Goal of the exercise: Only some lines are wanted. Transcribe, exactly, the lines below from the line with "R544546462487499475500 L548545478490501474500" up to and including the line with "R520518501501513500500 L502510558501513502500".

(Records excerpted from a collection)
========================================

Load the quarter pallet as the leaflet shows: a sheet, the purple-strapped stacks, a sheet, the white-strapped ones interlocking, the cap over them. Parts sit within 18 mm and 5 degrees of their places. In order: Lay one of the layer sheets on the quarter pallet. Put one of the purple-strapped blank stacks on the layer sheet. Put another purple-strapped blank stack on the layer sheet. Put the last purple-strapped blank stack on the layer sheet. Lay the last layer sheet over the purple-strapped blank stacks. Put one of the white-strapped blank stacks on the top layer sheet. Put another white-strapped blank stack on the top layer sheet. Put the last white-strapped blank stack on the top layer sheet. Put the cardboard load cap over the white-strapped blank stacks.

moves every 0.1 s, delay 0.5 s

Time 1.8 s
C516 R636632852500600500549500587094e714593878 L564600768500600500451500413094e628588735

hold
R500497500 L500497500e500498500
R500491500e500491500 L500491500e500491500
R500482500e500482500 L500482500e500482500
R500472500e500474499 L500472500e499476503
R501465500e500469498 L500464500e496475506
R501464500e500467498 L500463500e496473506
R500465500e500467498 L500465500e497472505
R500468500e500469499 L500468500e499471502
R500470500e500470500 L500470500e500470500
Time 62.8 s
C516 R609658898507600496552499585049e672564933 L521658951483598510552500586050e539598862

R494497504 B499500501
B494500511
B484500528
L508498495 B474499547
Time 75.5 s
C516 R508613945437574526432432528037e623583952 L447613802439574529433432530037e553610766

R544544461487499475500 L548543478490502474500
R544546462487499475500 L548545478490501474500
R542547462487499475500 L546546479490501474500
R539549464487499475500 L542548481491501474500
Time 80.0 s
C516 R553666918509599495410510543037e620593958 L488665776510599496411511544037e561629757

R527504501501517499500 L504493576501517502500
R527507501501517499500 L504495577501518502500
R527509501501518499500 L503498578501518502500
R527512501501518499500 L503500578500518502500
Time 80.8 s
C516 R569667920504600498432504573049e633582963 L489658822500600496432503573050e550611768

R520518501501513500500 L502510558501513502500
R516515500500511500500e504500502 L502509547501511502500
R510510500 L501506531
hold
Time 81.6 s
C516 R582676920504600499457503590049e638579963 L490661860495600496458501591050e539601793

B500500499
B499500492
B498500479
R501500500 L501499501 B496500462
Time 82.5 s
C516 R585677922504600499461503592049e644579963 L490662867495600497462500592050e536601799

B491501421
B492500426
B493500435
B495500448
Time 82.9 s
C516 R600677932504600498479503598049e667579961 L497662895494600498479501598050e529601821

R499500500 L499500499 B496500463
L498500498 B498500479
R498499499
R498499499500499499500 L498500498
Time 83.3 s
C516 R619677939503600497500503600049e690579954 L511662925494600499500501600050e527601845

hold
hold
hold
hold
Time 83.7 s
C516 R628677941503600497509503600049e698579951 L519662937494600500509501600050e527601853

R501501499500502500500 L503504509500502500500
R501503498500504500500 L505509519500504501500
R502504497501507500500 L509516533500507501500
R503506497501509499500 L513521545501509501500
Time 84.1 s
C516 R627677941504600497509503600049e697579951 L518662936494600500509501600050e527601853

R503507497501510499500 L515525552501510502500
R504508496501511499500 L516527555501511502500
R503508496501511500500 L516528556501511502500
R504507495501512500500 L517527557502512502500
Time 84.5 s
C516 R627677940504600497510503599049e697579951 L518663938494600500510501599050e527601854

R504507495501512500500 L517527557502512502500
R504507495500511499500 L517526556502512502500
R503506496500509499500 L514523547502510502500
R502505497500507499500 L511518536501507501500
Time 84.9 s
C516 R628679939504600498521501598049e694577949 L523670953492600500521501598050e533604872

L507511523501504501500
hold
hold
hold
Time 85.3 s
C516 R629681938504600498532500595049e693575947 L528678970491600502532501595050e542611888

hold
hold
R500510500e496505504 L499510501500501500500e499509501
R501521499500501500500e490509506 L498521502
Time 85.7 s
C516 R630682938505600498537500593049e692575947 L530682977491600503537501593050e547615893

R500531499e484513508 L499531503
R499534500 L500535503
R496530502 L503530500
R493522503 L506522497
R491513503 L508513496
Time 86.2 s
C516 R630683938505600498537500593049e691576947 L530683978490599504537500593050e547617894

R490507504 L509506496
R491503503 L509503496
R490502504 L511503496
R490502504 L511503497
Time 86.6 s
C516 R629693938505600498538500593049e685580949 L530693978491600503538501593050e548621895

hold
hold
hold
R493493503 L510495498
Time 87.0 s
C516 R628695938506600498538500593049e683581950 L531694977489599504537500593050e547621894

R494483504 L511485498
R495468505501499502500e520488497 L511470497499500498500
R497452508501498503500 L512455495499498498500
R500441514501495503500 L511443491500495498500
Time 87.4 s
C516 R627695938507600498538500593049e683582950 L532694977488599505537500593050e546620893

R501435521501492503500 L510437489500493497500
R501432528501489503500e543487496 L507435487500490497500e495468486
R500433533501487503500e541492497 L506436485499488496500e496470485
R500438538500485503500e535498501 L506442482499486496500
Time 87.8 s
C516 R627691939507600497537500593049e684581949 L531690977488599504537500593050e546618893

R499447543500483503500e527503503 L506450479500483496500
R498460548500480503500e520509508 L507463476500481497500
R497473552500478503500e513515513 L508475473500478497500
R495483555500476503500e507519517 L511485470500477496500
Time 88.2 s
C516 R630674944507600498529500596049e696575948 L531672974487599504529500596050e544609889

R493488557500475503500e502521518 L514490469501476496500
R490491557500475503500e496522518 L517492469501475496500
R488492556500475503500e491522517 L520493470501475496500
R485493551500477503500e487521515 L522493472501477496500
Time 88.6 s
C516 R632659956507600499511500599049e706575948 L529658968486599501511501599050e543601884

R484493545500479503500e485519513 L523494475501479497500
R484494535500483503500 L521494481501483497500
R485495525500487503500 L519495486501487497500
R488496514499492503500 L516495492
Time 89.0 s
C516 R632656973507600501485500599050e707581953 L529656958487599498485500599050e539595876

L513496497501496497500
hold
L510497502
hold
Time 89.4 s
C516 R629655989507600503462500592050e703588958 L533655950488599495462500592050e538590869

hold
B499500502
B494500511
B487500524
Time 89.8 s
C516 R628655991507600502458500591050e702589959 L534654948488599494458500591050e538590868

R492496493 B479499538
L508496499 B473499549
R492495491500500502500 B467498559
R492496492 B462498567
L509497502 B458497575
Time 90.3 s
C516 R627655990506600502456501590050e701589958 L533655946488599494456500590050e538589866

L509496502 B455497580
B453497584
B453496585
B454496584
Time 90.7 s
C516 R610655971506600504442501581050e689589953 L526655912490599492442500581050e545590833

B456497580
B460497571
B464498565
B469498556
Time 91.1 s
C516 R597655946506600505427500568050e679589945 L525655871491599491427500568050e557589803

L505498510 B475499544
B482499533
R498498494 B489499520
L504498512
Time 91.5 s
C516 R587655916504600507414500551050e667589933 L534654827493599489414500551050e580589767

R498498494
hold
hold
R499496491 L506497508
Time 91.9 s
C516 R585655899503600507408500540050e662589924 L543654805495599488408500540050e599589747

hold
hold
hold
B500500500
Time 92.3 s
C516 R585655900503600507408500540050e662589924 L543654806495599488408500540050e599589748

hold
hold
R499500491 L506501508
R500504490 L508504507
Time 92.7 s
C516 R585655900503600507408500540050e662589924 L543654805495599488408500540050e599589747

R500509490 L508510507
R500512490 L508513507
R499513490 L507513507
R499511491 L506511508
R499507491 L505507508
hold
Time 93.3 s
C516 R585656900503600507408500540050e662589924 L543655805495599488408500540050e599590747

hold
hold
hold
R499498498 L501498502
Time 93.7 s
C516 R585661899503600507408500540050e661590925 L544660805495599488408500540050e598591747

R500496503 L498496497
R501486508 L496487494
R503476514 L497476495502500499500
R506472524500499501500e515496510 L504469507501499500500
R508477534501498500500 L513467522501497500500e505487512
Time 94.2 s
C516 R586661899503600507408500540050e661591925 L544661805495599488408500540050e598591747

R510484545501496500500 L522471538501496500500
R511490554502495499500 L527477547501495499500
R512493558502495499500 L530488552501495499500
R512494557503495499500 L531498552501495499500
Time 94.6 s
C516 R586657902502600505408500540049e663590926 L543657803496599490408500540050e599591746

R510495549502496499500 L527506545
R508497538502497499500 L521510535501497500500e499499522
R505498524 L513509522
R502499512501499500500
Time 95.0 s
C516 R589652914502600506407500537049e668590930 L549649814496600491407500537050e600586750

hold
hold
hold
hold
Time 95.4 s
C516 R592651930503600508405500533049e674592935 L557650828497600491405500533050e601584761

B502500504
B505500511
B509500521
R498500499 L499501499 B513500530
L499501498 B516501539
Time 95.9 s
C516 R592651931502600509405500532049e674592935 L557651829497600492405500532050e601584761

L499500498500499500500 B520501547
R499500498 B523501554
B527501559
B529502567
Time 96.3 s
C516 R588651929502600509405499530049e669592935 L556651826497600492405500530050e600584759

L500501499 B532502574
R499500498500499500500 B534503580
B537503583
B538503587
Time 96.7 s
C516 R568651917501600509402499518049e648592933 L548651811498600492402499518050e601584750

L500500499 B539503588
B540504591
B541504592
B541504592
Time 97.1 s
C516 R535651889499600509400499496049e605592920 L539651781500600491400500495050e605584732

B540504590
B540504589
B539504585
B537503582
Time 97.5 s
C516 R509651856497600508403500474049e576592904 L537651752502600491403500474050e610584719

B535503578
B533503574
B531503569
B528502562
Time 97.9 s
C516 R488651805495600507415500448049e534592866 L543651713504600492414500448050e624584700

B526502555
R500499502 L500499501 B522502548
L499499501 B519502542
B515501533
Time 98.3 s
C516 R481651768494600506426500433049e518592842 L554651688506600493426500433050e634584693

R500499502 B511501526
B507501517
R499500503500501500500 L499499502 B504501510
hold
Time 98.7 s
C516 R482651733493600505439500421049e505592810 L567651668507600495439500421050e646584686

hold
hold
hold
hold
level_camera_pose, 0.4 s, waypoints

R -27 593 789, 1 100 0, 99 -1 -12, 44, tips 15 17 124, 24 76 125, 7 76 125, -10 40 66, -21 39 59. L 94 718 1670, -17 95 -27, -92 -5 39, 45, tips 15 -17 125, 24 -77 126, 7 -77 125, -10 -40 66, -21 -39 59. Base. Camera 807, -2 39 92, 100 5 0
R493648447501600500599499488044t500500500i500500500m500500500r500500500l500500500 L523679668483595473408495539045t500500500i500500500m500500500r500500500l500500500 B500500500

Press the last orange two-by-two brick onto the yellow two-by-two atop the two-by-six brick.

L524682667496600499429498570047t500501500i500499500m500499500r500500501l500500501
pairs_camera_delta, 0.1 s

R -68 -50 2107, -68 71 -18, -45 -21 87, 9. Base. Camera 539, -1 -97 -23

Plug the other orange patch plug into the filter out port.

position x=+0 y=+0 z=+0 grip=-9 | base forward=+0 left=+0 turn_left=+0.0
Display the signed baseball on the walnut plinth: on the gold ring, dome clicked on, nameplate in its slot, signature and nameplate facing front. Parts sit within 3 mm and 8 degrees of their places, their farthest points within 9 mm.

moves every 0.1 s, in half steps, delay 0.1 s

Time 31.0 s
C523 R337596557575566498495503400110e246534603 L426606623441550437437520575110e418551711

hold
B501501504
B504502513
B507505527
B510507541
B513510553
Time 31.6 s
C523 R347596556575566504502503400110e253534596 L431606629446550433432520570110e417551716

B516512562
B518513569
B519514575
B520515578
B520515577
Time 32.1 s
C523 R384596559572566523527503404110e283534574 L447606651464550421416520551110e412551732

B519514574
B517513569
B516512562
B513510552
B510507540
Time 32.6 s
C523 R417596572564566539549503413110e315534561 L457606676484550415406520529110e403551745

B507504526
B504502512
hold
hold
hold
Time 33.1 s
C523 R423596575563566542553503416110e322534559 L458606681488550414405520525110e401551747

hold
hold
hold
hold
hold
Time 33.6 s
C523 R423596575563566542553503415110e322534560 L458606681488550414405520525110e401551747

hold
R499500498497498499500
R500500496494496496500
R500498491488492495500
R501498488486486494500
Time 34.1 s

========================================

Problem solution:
R544546462487499475500 L548545478490501474500
R542547462487499475500 L546546479490501474500
R539549464487499475500 L542548481491501474500
Time 80.0 s
C516 R553666918509599495410510543037e620593958 L488665776510599496411511544037e561629757

R527504501501517499500 L504493576501517502500
R527507501501517499500 L504495577501518502500
R527509501501518499500 L503498578501518502500
R527512501501518499500 L503500578500518502500
Time 80.8 s
C516 R569667920504600498432504573049e633582963 L489658822500600496432503573050e550611768

R520518501501513500500 L502510558501513502500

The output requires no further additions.